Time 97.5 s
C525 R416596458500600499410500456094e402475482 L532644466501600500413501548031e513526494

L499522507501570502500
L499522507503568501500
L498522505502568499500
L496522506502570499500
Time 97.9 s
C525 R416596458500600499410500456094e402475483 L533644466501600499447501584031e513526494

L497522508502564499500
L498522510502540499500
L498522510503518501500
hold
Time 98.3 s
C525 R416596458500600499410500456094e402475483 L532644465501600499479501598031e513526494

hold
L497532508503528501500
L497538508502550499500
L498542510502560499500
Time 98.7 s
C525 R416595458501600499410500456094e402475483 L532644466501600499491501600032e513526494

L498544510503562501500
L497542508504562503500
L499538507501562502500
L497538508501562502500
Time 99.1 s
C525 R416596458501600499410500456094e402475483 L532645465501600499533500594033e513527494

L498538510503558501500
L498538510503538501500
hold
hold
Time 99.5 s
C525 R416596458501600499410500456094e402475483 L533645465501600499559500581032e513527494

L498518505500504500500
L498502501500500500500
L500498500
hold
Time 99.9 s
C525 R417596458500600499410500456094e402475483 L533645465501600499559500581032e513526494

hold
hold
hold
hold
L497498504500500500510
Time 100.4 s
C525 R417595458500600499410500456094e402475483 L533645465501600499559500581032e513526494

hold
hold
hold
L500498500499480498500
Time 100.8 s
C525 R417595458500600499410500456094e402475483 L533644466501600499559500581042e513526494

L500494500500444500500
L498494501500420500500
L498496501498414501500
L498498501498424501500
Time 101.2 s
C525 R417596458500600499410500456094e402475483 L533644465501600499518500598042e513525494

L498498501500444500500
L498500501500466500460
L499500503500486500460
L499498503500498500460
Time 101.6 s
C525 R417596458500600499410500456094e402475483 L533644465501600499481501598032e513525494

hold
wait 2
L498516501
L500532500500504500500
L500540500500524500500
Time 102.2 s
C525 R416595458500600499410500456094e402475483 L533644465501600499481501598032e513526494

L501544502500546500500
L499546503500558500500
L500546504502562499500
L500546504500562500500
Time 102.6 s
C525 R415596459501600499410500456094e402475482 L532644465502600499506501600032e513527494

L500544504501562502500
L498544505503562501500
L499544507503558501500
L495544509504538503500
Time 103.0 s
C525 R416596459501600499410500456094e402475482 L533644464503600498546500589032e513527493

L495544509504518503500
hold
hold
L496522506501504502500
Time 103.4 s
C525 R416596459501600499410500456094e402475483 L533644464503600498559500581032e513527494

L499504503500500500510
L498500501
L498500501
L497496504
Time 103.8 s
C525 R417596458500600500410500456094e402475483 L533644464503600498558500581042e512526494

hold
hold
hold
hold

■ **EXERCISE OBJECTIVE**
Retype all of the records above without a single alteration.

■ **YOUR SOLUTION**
Time 97.5 s
C525 R416596458500600499410500456094e402475482 L532644466501600500413501548031e513526494

L499522507501570502500
L499522507503568501500
L498522505502568499500
L496522506502570499500
Time 97.9 s
C525 R416596458500600499410500456094e402475483 L533644466501600499447501584031e513526494

L497522508502564499500
L498522510502540499500
L498522510503518501500
hold
Time 98.3 s
C525 R416596458500600499410500456094e402475483 L532644465501600499479501598031e513526494

hold
L497532508503528501500
L497538508502550499500
L498542510502560499500
Time 98.7 s
C525 R416595458501600499410500456094e402475483 L532644466501600499491501600032e513526494

L498544510503562501500
L497542508504562503500
L499538507501562502500
L497538508501562502500
Time 99.1 s
C525 R416596458501600499410500456094e402475483 L532645465501600499533500594033e513527494

L498538510503558501500
L498538510503538501500
hold
hold
Time 99.5 s
C525 R416596458501600499410500456094e402475483 L533645465501600499559500581032e513527494

L498518505500504500500
L498502501500500500500
L500498500
hold
Time 99.9 s
C525 R417596458500600499410500456094e402475483 L533645465501600499559500581032e513526494

hold
hold
hold
hold
L497498504500500500510
Time 100.4 s
C525 R417595458500600499410500456094e402475483 L533645465501600499559500581032e513526494

hold
hold
hold
L500498500499480498500
Time 100.8 s
C525 R417595458500600499410500456094e402475483 L533644466501600499559500581042e513526494

L500494500500444500500
L498494501500420500500
L498496501498414501500
L498498501498424501500
Time 101.2 s
C525 R417596458500600499410500456094e402475483 L533644465501600499518500598042e513525494

L498498501500444500500
L498500501500466500460
L499500503500486500460
L499498503500498500460
Time 101.6 s
C525 R417596458500600499410500456094e402475483 L533644465501600499481501598032e513525494

hold
wait 2
L498516501
L500532500500504500500
L500540500500524500500
Time 102.2 s
C525 R416595458500600499410500456094e402475483 L533644465501600499481501598032e513526494

L501544502500546500500
L499546503500558500500
L500546504502562499500
L500546504500562500500
Time 102.6 s
C525 R415596459501600499410500456094e402475482 L532644465502600499506501600032e513527494

L500544504501562502500
L498544505503562501500
L499544507503558501500
L495544509504538503500
Time 103.0 s
C525 R416596459501600499410500456094e402475482 L533644464503600498546500589032e513527493

L495544509504518503500
hold
hold
L496522506501504502500
Time 103.4 s
C525 R416596459501600499410500456094e402475483 L533644464503600498559500581032e513527494

L499504503500500500510
L498500501
L498500501
L497496504
Time 103.8 s
C525 R417596458500600500410500456094e402475483 L533644464503600498558500581042e512526494

hold
hold
hold
hold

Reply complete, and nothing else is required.